Fig. 7 is an external perspective view of the local heating apparatus of the present invention, Fig. 8 is a front view of the local heating apparatus of the present invention, and Fig. 9 is a longitudinal sectional view of the local heating apparatus of the present invention.

As shown, the local heating device 100 of the present invention comprises a lower body 110 largely fixed to the bottom surface and an upper body 120 serving as a lid covering the lower body 110.

The outer wall of the lower body 110 is made of a metal material and a hollow space is formed therein. Refractory material 111 such as a refractory brick or a refractory ceramic is attached to an inner wall surface of the inner space of the lower body 110.

The material loading hemispheres 101a are formed on the front and rear surfaces of the lower body 110 so as to face each other. In this embodiment, the material loading hemispheres 101a have a semicircular shape in a downward direction from the upper end of the lower body 110. It is formed concave. However, the shape of the material loading hemisphere 101a is not limited thereto, and may be concave in a rectangular shape as necessary.

The upper body 120 is mounted on the upper part of the lower body 110 to close the internal space of the local heating apparatus 100 and is similarly formed on the outer wall formed of a metallic material and the inner wall surface of the inner space 121. Is made of.

Like the case of the lower body 110, the material loading hemisphere 101b is also formed at the front and rear surfaces of the upper body 120 to face each other. Here, the material loading hemisphere 101b is also preferably formed in a semicircular shape concave upward from the lower end of the upper body 120, but the shape is not limited thereto.

The material loading hemispheres 101a and 101b respectively formed in the upper body 120 and the lower body 110 are positioned to face each other up and down to form a circular material charging hole 101.

Burners 140 are installed at both sides of the lower body 110, and the burner 140 has a fuel supply pipe 141 and external air for transporting fuel such as LNG to the burner 140 as shown in the burner ( An air blower pipe 144 for supplying to 140 is connected. In the drawings, reference numeral 142 denotes a pressure regulator, and 143 denotes an open / close valve.

At least one temperature sensor 145 is mounted to the side wall of the lower body 110 through the side wall. An exhaust passage 146 for discharging the combustion gas therein is provided on the bottom surface of the lower body 110.

The upper body 120 coupled to the upper end of the lower body 110 is mounted to be opened and closed up and down, and is preferably opened and closed using a hydraulic cylinder 150. That is, after installing the pneumatic pneumatic cylinder 150 on one side of the lower body 120, the upper body 120 connected thereto by the linear movement of the cylinder rod 151 is rotated to open and close. In the present embodiment, the hinge piece 110a and the pivot shaft 153 coupled thereto are mounted at an upper end of one side wall of the lower body 110, and the connecting piece 152 and the upper body 120 coupled to the front end of the cylinder rod 151. Coupling piece (122) connected to the fixed to the hollow tube 154 is coupled to the outer peripheral surface of the rotation shaft (153).

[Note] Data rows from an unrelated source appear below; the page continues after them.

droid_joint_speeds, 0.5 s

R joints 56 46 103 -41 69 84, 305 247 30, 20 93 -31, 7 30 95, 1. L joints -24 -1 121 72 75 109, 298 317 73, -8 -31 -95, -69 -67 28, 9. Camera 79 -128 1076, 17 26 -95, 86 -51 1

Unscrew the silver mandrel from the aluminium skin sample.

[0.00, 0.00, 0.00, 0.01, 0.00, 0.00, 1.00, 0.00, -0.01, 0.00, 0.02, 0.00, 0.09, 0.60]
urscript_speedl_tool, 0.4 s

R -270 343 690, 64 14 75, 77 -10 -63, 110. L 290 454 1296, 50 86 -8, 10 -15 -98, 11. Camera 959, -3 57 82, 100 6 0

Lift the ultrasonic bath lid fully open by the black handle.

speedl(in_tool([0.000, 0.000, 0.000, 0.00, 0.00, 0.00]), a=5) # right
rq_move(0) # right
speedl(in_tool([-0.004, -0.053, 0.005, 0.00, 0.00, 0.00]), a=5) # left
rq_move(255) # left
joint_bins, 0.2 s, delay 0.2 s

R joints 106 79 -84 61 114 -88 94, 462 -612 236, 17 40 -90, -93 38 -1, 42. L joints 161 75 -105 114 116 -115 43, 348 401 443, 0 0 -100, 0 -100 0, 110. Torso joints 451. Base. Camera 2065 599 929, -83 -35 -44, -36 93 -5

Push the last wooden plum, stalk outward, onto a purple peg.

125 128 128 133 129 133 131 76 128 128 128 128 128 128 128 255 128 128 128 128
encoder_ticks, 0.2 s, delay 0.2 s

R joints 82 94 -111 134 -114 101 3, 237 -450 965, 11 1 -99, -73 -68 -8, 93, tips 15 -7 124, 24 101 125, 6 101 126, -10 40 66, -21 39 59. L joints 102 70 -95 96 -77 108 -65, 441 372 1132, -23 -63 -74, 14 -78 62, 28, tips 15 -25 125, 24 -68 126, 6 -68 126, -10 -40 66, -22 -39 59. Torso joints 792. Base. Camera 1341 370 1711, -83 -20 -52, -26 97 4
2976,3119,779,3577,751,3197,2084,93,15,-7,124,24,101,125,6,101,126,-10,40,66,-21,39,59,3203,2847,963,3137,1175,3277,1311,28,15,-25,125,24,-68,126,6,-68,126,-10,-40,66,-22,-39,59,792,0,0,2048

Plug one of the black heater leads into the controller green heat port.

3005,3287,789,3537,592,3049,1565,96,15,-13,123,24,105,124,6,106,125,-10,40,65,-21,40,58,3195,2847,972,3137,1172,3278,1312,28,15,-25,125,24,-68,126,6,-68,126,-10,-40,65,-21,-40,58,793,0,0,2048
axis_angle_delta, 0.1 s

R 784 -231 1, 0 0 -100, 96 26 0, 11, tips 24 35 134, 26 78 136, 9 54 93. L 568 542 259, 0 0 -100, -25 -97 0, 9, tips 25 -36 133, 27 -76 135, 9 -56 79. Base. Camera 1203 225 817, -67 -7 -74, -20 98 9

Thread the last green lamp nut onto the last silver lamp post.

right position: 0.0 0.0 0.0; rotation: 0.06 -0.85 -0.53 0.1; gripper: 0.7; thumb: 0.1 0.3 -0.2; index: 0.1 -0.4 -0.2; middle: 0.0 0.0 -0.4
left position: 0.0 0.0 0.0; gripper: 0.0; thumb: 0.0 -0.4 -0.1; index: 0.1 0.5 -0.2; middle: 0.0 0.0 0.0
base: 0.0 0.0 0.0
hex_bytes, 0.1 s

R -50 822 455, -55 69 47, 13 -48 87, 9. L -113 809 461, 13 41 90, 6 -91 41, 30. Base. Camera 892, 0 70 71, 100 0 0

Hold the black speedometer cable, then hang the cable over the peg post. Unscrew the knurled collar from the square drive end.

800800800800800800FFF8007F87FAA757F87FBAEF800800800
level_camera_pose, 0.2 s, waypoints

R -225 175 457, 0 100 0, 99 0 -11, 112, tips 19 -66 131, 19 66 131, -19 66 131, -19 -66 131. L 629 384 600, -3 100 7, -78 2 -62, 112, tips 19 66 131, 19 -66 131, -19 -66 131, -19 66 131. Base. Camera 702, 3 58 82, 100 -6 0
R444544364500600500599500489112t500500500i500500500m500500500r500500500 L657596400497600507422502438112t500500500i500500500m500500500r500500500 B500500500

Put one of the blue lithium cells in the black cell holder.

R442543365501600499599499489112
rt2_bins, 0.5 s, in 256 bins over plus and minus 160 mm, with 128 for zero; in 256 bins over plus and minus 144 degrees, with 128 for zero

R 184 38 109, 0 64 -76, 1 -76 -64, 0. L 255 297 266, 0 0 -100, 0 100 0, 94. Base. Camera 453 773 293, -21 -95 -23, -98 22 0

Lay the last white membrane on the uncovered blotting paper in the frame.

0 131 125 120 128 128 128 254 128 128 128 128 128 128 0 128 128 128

Semi-circular shielding blankets 131 and 132 are mounted on the material loading hemispheres 101a and 101b constituting the material charging hole 101 of the local heating furnace 100, respectively. The shielding blankets (131, 132) is preferably formed of a refractory material such as a ceramic material.

The shielding blankets 131 and 132 are loaded with a preform into a local heating device 100 for manufacturing a crankshaft having various diameters so that the heat inside the heating device leaks through the material charging hole 101 when the local heating is performed. In order to prevent this, the pair is mounted to face each other up and down.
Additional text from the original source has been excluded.